Age, Means and Needs: Fair in Theory, Hard to Implement In Practice

When one examines public policies to ensure the care of the poor and those with special needs, and goes beyond the rhetoric about “racism,” “welfare queens,” “malingerers,” “big corporations,” insurance companies, “big government,” “compassion” and “rights,” one finds difficult choices and high stakes. The choices are often made by low level, underpaid public officials who cannot possibly have the information required to make them fairly and correctly, and who are at any moment subject to political blame for injustice and suffering, for waste, fraud and taxes. People don’t like to be forced to confront such difficult choices.
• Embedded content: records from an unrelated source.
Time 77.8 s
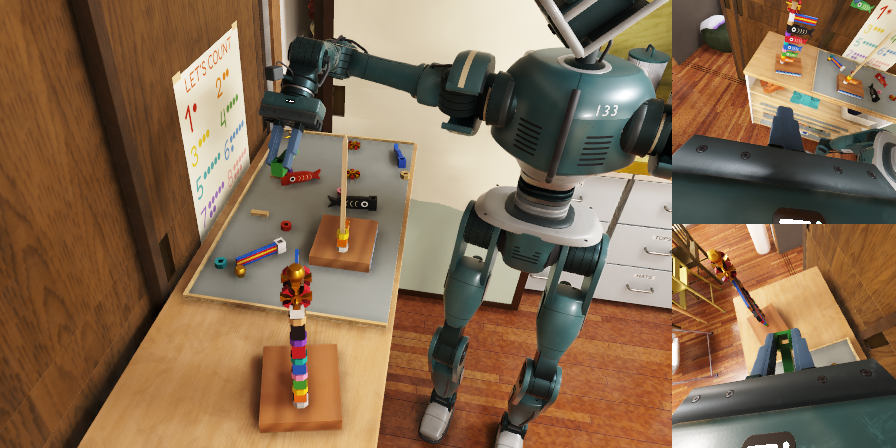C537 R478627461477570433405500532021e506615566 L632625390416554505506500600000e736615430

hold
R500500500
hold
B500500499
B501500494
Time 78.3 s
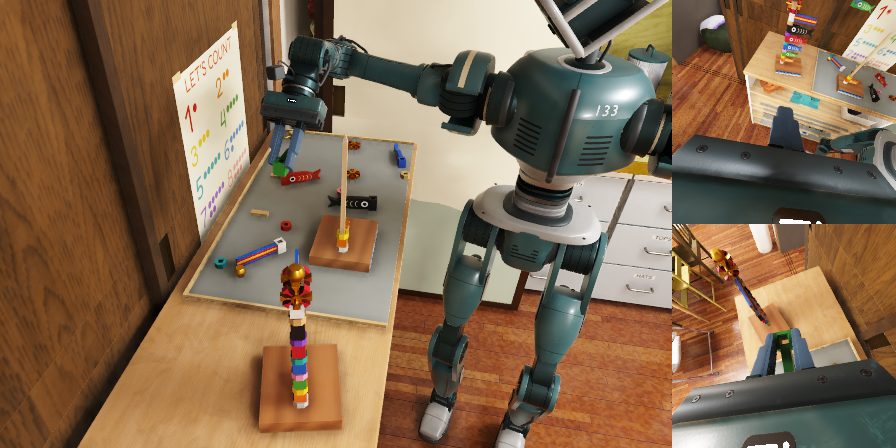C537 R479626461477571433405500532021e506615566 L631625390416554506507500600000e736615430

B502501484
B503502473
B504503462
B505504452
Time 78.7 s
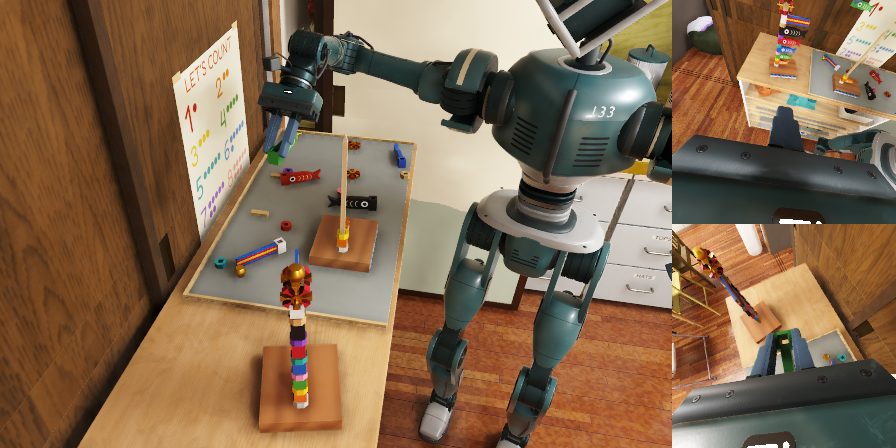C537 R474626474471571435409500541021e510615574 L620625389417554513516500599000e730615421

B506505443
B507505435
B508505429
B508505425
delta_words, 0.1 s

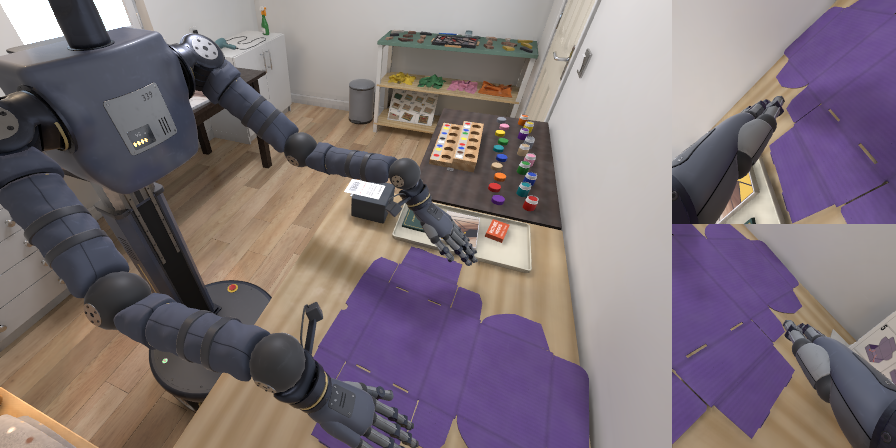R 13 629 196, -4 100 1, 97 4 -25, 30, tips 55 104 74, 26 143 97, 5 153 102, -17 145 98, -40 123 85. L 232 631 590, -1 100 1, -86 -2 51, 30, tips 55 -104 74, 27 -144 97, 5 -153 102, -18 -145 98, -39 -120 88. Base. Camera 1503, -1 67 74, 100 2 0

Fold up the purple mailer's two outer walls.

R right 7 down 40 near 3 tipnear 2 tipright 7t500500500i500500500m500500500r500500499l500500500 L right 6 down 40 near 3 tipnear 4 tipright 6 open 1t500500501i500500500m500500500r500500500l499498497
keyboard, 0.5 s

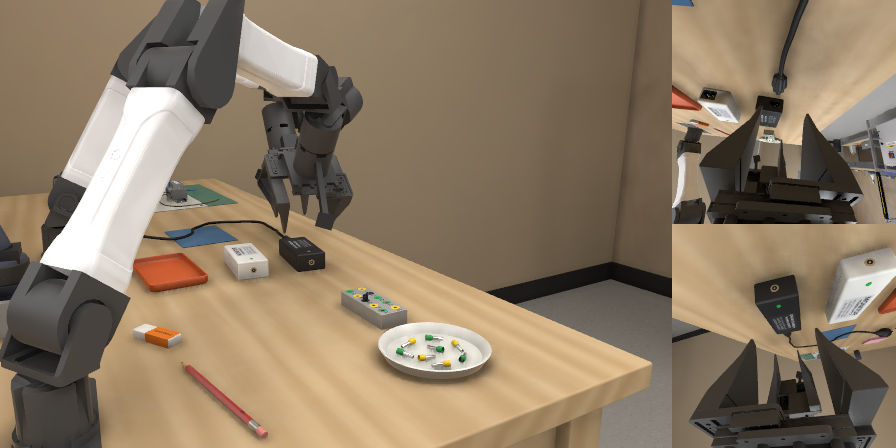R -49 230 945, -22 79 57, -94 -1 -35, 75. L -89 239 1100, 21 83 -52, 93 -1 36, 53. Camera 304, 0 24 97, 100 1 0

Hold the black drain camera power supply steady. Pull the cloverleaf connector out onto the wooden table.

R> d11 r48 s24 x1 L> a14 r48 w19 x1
And you don’t attract votes, viewers or readers by forcing them to.

Age, means and need are three answers to the question “why is it fair,” as in “why is it fair that I have to work and pay taxes to pay for a service or benefit that I, myself, cannot receive?” And age, means and need are answers that most people find legitimate in theory: because the service or benefit recipient is a child, is old, is poor, is unemployed, is disabled, or is sick.

After years of observing the inequities in government policy and programs, I have concluded that public services and benefits should be limited to those that the government is willing to provide to everyone equally, or at least everyone in equal circumstances. As we have seen, determining a person’s circumstances, and whether those circumstances result from unavoidable outside factors or (bad) personal choices and values, and thus determining who is actually eligible for means tested benefits, is difficult. Determining a person’s circumstances, and thus their eligibility for benefits based on disability, is often impossible. While fair and reasonable in theory, therefore, public services and benefits with eligibility based on means and needs are frequently inequitable in practice.

Inevitably, in fact, presumably fair criteria such as age, means and need, which have issues of their own, end up bastardized as those with power assert themselves. The next several posts will give several ways in which this happens. Rock called the simple tabulation of the scope of public sector activity something good for high schoolers to read. This week, with the hard issues, has been perhaps college-level. The next couple of weeks will provide the more cynical, age 40+ level version. Not how things are supposed to work, but how they sometimes do work.